Essa última frase não foi bem recebida.

Então Isaiah olhou para cima, e a expressão vazia em seu rosto incomodou até Richard.

“Não decida o que ela quer para si mesma”, disse ele.

Richard suspirou e deu um passo para trás, mas o estrago já estava feito.

Assim que a sala ficou vazia, Isaiah abriu a gaveta, olhou para a fita e percebeu:

Algo que profissionais caros conseguiram esconder por meio de relatórios, mineração de dados e buscas em registros públicos.

Ele estava procurando por ela para um cargo executivo.

Ele tinha que procurá-la como se ela fosse uma criança.

Naquela noite, em vez de ir a um jantar com potenciais parceiros, Isaiah dirigiu até a Escola Primária Lincoln.

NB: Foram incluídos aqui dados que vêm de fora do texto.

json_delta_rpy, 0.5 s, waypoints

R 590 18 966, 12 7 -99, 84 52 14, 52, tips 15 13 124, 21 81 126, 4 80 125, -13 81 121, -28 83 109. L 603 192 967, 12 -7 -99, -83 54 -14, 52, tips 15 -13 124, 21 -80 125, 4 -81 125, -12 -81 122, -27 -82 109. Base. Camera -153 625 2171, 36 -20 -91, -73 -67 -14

O prédio permanecia fechado, uma das muitas propriedades subutilizadas presas entre fracassos políticos e propostas de revitalização.

Uma cerca temporária cercava o local.

A tinta descascava das molduras das janelas.

Ervas daninhas brotavam entre o asfalto rachado.

O lugar parecia menor do que ele se lembrava e mais triste do que esperava.

Ele ficou parado por um longo minuto junto ao antigo perímetro, ouvindo ruídos fantasmagóricos no vento: crianças gritando, o som do almoço, sapatos no chão.

Uma voz atrás dele disse: “Você está esperando alguém, filho?”

Isaiah se virou.

Um homem mais velho, vestindo uma jaqueta de zelador, carregava um controle remoto e uma sacola de papel com ferramentas.

Sua barba era branca, seus ombros ainda largos, seus olhos penetrantes, como os de homens que passaram anos mantendo prédios funcionando depois que todos os outros desistiram.

A etiqueta em sua jaqueta dizia Barnes.

Isaiah se apresentou e, sentindo-se repentinamente tolo, perguntou se ele já havia conhecido uma garota chamada Victoria Hayes que estudara na escola anos atrás. Senhor.

Barnes olhou para ele por um instante, depois para a cerca, e então de volta para Isaiah.

“A garota com as fitas vermelhas?”, perguntou.

Isaiah perdeu o fôlego.

“Você se lembra dela?”

Barnes deu uma risada rouca.

“É difícil não se lembrar de uma criança dividindo uma refeição com aquele garoto branco magrelo que todos fingiam não ver.” Ele trocou o saco de papel de mão.

“Você era ele.”

Isaiah apenas assentiu.

Barnes olhou para a moldura de vidro que Isaiah havia tirado sem perceber do bolso do casaco.

“Eu vi aquela fita adesiva no seu pulso uma vez.”

Ele não pensava nisso há anos. Inclinou a cabeça em direção ao canto.

“Victoria ainda alimenta as crianças, sabia?”

Leia o resto na próxima página.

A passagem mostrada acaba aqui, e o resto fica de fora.